Britain has said it is facing the biggest terrorism threat in its history, in part because of the fear that British jihadists returning from Syria and Iraq could launch attacks on home soil.
More than 500 Britons are believed to have crossed into Iraq and Syria to fight with ISIL militants. Around half of those are thought to have returned to Britain.
Many extremists are believed to have used Turkey, which borders Syria and Iraq, as a transit point to travel to the region. In Ankara, Cameron said the highest-level intelligence sharing between the two countries could help stop the flow of jihadists in and out of Syria.
"The prime minister and I have agreed we should exchange even more information, we should cooperate more in terms of intelligence," he said.
"We should work hand in glove because the people who are travelling whether from Britain or elsewhere... these are people that threaten us back at home, so we should do everything we can," he added.
"This is all about making sure people are safer in Turkey, and making sure people are safer back home in the United Kingdom."
He said the talks also focused on a "long-term strategy to defeat ISIL and to restore stability in this part of the world."

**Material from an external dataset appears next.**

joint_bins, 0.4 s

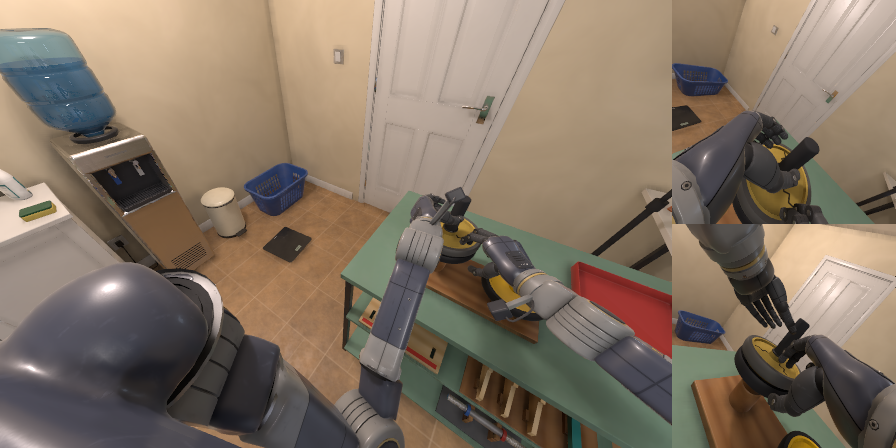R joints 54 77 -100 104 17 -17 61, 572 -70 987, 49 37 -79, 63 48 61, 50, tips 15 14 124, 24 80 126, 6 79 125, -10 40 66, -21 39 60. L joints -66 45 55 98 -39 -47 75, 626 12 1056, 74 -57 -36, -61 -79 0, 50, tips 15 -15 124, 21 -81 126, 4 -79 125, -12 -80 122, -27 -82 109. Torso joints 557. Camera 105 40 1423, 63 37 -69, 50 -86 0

"What we need in Iraq is what we need in Syria. We need to see new government that represents all of the people," Cameron said.
Faced with the threat of fighters returning home, Britain is planning to toughen its laws to stop potential jihadists from leaving home.
Those include measures to seize passports from British jihadists, stopping them returning from fighting overseas, and proposing landing bans on airlines that fail to comply with London's no-fly lists.
Davutoğlu rebuffed international criticism that Turkey, a vocal critic of Syrian President Bashar al-Assad's regime, has tolerated radicals to pass through its territory to fight in Syria.
"No single ISIS (fighter) has crossed via Turkish soil," he said, branding ISIL as a "threat" to Turkey's national security.
"Nobody can dispute Turkey's determination in the fight against terrorism," he added.
"Turkey's position is clear: We don't want to see foreign fighters, neither in Syria nor in Iraq." Turkey wants a wider strategy for Syria that would ultimately bring the downfall of Assad. It has repeatedly called for a buffer zone, backed by a no-fly zone, to be put in place inside the war-torn country on the Turkish border.
Cameron later went into a dinner for talks with President Recep Tayyip Erdoğan at his grandiose new presidential palace.